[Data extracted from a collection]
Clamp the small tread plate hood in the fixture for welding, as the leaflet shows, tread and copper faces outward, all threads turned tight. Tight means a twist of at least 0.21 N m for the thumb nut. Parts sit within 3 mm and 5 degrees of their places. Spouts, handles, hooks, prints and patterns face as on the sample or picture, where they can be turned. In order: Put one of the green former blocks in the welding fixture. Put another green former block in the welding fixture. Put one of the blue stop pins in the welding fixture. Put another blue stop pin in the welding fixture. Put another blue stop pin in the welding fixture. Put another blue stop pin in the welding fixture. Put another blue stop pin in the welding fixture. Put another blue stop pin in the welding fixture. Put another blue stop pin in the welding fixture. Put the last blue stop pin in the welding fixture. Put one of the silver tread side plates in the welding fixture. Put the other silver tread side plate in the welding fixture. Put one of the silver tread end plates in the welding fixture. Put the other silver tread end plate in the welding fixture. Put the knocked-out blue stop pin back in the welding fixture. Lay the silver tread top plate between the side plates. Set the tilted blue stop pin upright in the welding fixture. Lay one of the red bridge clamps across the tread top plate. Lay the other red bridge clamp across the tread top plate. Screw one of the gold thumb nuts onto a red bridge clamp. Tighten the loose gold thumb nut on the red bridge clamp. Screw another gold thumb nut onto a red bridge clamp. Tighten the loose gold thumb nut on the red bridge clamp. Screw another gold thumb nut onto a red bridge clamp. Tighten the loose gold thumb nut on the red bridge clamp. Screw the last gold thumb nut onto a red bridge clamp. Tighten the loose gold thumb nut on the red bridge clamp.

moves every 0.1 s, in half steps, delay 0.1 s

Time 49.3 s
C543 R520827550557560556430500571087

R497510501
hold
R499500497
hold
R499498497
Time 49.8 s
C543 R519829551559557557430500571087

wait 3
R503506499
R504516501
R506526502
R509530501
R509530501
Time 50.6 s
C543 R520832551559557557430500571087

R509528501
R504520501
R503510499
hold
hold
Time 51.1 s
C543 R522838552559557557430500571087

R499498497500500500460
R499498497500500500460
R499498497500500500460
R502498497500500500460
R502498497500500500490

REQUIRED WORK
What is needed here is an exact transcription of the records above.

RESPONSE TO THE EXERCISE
Clamp the small tread plate hood in the fixture for welding, as the leaflet shows, tread and copper faces outward, all threads turned tight. Tight means a twist of at least 0.21 N m for the thumb nut. Parts sit within 3 mm and 5 degrees of their places. Spouts, handles, hooks, prints and patterns face as on the sample or picture, where they can be turned. In order: Put one of the green former blocks in the welding fixture. Put another green former block in the welding fixture. Put one of the blue stop pins in the welding fixture. Put another blue stop pin in the welding fixture. Put another blue stop pin in the welding fixture. Put another blue stop pin in the welding fixture. Put another blue stop pin in the welding fixture. Put another blue stop pin in the welding fixture. Put another blue stop pin in the welding fixture. Put the last blue stop pin in the welding fixture. Put one of the silver tread side plates in the welding fixture. Put the other silver tread side plate in the welding fixture. Put one of the silver tread end plates in the welding fixture. Put the other silver tread end plate in the welding fixture. Put the knocked-out blue stop pin back in the welding fixture. Lay the silver tread top plate between the side plates. Set the tilted blue stop pin upright in the welding fixture. Lay one of the red bridge clamps across the tread top plate. Lay the other red bridge clamp across the tread top plate. Screw one of the gold thumb nuts onto a red bridge clamp. Tighten the loose gold thumb nut on the red bridge clamp. Screw another gold thumb nut onto a red bridge clamp. Tighten the loose gold thumb nut on the red bridge clamp. Screw another gold thumb nut onto a red bridge clamp. Tighten the loose gold thumb nut on the red bridge clamp. Screw the last gold thumb nut onto a red bridge clamp. Tighten the loose gold thumb nut on the red bridge clamp.

moves every 0.1 s, in half steps, delay 0.1 s

Time 49.3 s
C543 R520827550557560556430500571087

R497510501
hold
R499500497
hold
R499498497
Time 49.8 s
C543 R519829551559557557430500571087

wait 3
R503506499
R504516501
R506526502
R509530501
R509530501
Time 50.6 s
C543 R520832551559557557430500571087

R509528501
R504520501
R503510499
hold
hold
Time 51.1 s
C543 R522838552559557557430500571087

R499498497500500500460
R499498497500500500460
R499498497500500500460
R502498497500500500460
R502498497500500500490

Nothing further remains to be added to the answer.